On April 27, 2020, the U.S. Supreme Court ruled in a 5-4 decision authored by Chief Justice Roberts that copyright protection does not extend to the annotations in Georgia’s official annotated code. In the case, Georgia v. Public.Resource.Org, Inc. (No. 18-1150), the majority held that because “Georgia’s annotations are authored by an arm of the legislature in the course of its legislative duties, the government edicts doctrine puts them outside the reach of copyright protection” even though the annotations themselves do not have the force of law.[1]
The Official Code of Georgia Annotated (“OCGA”) includes the text of every current Georgia statute and a set of annotations that appear below each statutory provision. A division of LexisNexis Group produced the annotations under a work-made-for-hire agreement with the Georgia Code Revision Commission.[2] The work-made-for-hire agreement specified in exacting detail what the annotations must include, and provided that any copyright in the annotations vests in the State of Georgia, acting through the Commission.
Respondent Public.Resource.Org (“PRO”), a nonprofit dedicated to facilitating public access to government records and legal materials, posted the OCGA online and distributed copies to various organizations and individuals. The State of Georgia and the Commission sued PRO for copyright infringement, and PRO counterclaimed seeking a declaration that the entire OCGA, including the annotations, fell in the public domain. The United States District Court for the Northern District of Georgia ruled for the State of Georgia, holding that the annotations are eligible for copyright production because they do not have the force of law. The Court of Appeals for the Eleventh Circuit reversed, holding the annotations uncopyrightable under the government edicts doctrine.
The government edicts doctrine, developed out of a trio of 19th century cases, provides that works created by officials empowered to speak with the force of law in the course of their official duties cannot be protected by copyright. The U.S. Supreme Court granted certiorari to address whether explanatory legal materials are uncopyrightable under this doctrine.

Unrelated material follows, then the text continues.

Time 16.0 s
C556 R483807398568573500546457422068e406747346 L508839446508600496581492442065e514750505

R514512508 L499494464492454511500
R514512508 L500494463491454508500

The majority opinion, delivered by Chief Justice Roberts and joined by Justices Sotomayor, Kagan, Gorsuch, and Kavanaugh (a refreshingly unusual majority grouping), held that the annotations are not copyrightable under the government edicts doctrine because the state legislature effectively authored the annotations and the annotations were created in the discharge of legislative duties.
Justice Thomas, in a dissenting opinion joined by Justice Alito and joined in part by Justice Breyer, stated that “it must follow from our precedents that statutes and regulations cannot be copyrighted, but accompanying notes lacking legal force can be.”[3]
Justice Ginsburg also dissented, in an opinion joined by Justice Breyer,[4] stating that the annotations should be copyrightable because they were created not in a legislative capacity but rather “for the purpose of a convenience reference.”[5]
The majority opinion will be of interest to the various jurisdictions (and their licensees) who have arrangements similar to Georgia’s to produce annotated codes.[6] The decision also will be of interest to the industry groups that develop regulatory codes adopted and enforced by governmental entities, such as building codes and fire safety codes. See, e.g. Veeck v. Southern Bldg. Code Congress Int’l, Inc., 293 F.3d 791 (5th Cir. 2002) (en banc) (copyright protection no longer applies to model codes once enacted into law).
- Slip Op. at 2.
- Id. at 3 (“Under the agreement, Lexis enjoys the exclusive right to publish, distribute, and sell the OCGA. In exchange, Lexis has agreed to limit the price it may charge for the OCGA and to make an unannotated version of the statutory text available to the public online for free. A hard copy of the complete OCGA currently retails for $412.00.”)
- Slip Op., J. Thomas (dissenting) at 4. Justices Thomas and Breyer appear to be continuing their sidebar on the role of stare decisis, as evidenced by Justice Breyer’s surgical exclusion of those sections of the Justice Thomas dissenting opinion.
- More typically, on the opposite side of copyright decisions for Justice Ginsburg.
- Slip Op., J. Ginsburg (dissenting) at 3.
- Slip Op., J. Thomas (dissenting) at 1.